HUSSEY IS FAMOUS FOR A SINGLE HYMN OF ASPIRATION
[Above: Jennie Hussey—Charles H. Gabriel, The Singers and Their Songs; Chicago, Philadelphia: Rodeheaver Company, 1916. Public domain.]
WHEN JENNIE EVELYN HUSSEY wrote one of the church's best-loved hymns of aspiration, she had been writing verses for many years. In fact, she began writing poems when she was eight and saw some published by the time she was thirteen. Three years later, she began furnishing magazines with children's stories, articles about flowers, and crochet designs. At twenty-four the first of her many hymns were published.
Although Hussey wrote over one hundred and fifty hymns, several of which appeared in hymnbooks in her own day, the only one familiar to most people today is “King of my life, I crown thee now,” with its haunting refrain “Lead me to Calvary.” It was written during Passion Week. At the urging of church friends, she submitted it for publication and it appeared in print in 1921.
King of my life I crown thee now —
Thine shall the glory be;
Lest I forget thy thorn-crowned brow,
Lead me to Calvary.
Refrain:
Lest I forget Gethsemane,
Lest I forget thine agony,
Lest I forget thy love for me,
Lead me to Calvary.
Hussy lived up to her hymn, dedicating her life to selfless care-giving. She was born February 8th, 1874, in Henniker, New Hampshire, in an old farm home that had been occupied by four generations of Quaker ancestors. (She attended Quaker meetings from childhood.) Much of her life was spent caring for an invalid sister, which she did cheerfully, often referring visitors to Luke 9:23, which calls us to take up our crosses daily.
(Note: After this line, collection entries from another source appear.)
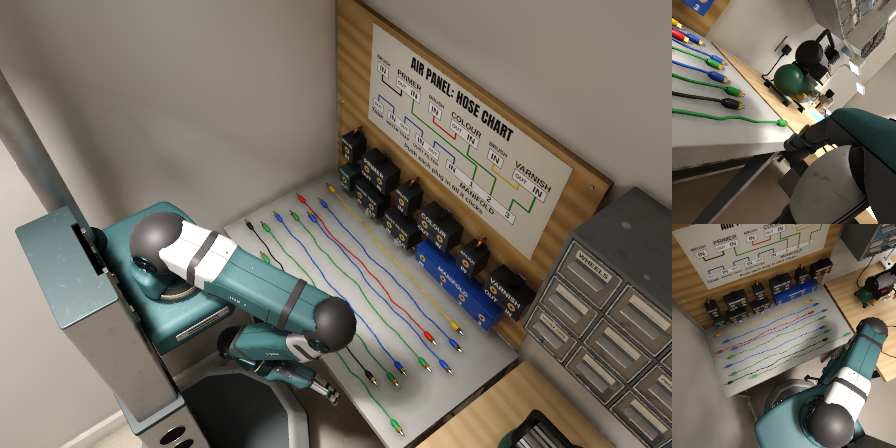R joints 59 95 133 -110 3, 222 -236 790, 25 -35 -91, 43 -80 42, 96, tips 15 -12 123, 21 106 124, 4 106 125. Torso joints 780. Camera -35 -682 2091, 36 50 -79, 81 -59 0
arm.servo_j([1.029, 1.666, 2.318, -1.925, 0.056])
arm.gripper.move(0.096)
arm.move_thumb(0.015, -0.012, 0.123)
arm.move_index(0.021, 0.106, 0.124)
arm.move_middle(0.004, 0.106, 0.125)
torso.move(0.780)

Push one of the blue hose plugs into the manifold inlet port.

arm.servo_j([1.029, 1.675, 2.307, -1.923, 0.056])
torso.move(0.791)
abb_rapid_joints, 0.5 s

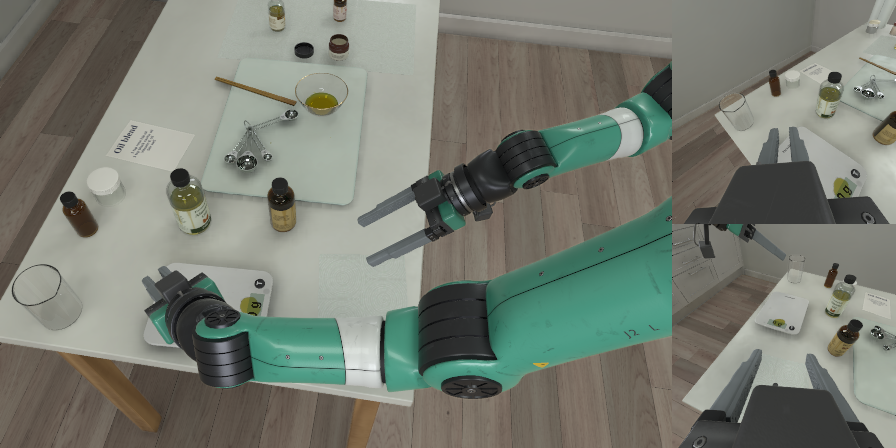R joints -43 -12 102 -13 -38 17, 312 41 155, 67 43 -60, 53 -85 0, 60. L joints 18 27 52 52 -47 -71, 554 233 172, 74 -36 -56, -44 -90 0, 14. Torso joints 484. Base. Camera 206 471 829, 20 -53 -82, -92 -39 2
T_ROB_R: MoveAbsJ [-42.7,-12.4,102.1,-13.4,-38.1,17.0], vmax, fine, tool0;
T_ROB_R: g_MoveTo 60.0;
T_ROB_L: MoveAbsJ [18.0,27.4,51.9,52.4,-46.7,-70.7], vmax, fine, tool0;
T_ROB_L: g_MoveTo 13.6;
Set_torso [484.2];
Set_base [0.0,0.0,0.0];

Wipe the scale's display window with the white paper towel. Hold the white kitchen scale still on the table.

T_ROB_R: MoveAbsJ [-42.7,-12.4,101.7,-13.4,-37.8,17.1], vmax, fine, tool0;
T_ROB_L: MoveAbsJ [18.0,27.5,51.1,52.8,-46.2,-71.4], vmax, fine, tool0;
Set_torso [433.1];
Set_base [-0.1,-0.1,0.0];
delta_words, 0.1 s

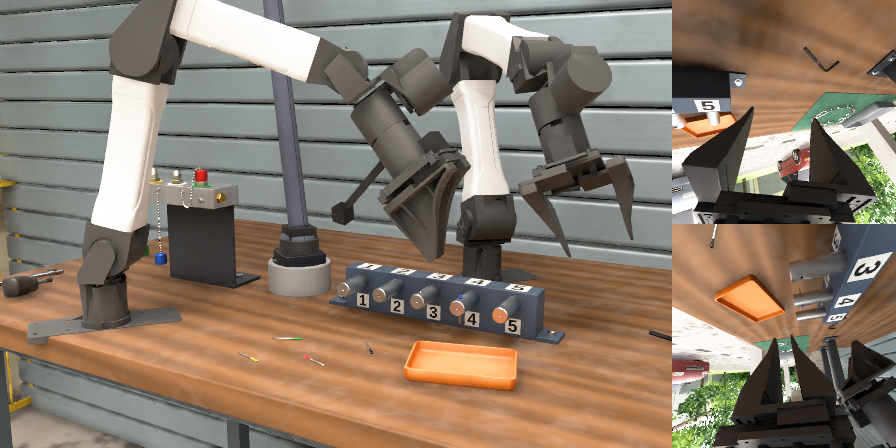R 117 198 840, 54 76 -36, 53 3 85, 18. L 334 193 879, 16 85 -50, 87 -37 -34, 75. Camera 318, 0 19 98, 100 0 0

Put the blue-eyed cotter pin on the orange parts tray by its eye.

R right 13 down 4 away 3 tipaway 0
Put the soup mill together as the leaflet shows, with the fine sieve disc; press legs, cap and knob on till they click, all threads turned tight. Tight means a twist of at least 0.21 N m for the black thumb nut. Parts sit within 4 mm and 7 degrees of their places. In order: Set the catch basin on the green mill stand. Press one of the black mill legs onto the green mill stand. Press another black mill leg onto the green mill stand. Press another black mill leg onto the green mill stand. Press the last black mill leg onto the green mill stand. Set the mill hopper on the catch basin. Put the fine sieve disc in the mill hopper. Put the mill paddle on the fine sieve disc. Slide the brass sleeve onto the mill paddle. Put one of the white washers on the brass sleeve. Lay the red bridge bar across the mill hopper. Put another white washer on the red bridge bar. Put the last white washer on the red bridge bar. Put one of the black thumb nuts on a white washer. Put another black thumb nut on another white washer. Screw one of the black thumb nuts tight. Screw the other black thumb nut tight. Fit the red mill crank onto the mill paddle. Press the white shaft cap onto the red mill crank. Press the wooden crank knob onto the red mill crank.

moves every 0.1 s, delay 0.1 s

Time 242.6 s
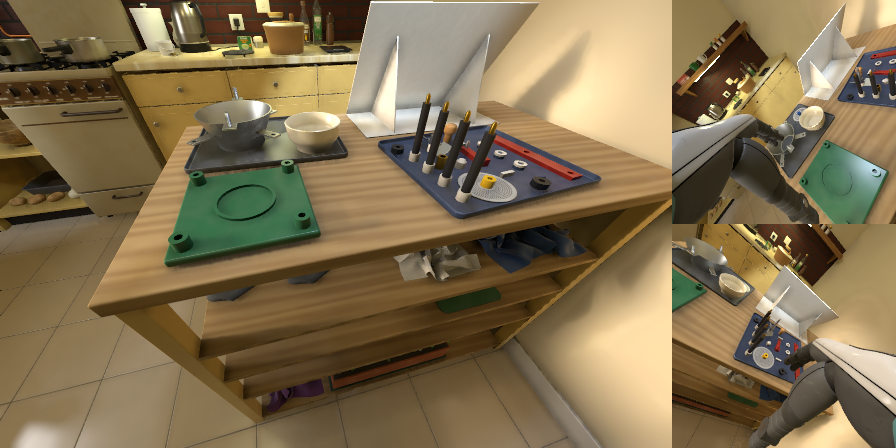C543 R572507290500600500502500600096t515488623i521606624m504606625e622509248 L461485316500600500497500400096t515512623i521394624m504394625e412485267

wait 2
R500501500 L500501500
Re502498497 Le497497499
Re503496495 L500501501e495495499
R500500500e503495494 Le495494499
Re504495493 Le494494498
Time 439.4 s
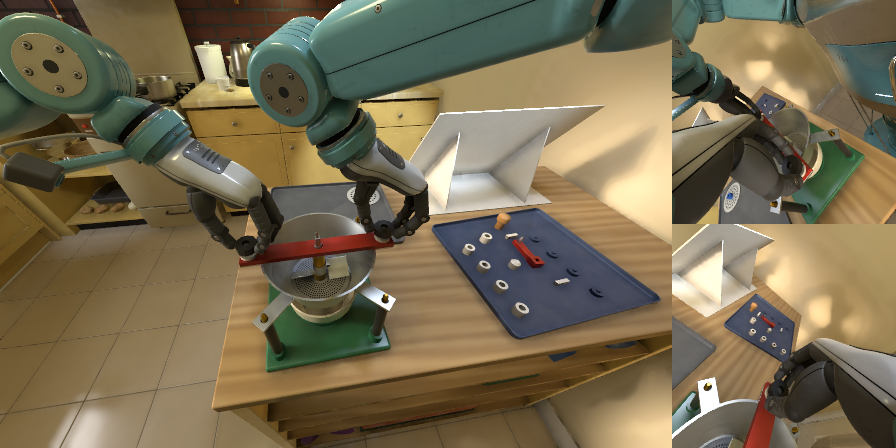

She herself suffered debilitating rheumatism by middle age but continued her self-imposed duties. A description written when she was in her mid-fifties described the fingers of her left hand as curled up while those of her right hand would bend only at the knuckles.
Her love of nature shone not only in verses but in letters to friends.
[Y]ou might find me in a wooded valley at the foot of Mount Hunger, feeding a company of gray squirrels that come to the trees and scramble over my windows, while blue jays call their companions to share the food I scatter for them. I am fond of and know by name the flowers in my range; I cultivate many house and out-of-door plants, while the trumpet vine, striped grass, old fashioned yellow lilies, elm and crab apple trees, lilac and syringa bushes surround our house, with its rockeries of ferns and columbine.
Among her poems was “The War Dog,” verses telling the true story of Sallie, a stray mutt who had attached herself to a Pennsylvania soldier and remained beside him after he was killed in battle at Gettysburg—becoming the mascot of the 11th Regiment of Pennsylvania Volunteers.
Towards the end of her life Hussey asked to be baptized (Quakers did not baptize). Her closing years were spent in a home for the aged in Concord, New Hampshire. On this day, 5 September, 1958, Jennie Evelyn Hussey died in Concord. Her remains were returned to Henniker for burial in the Quaker graveyard.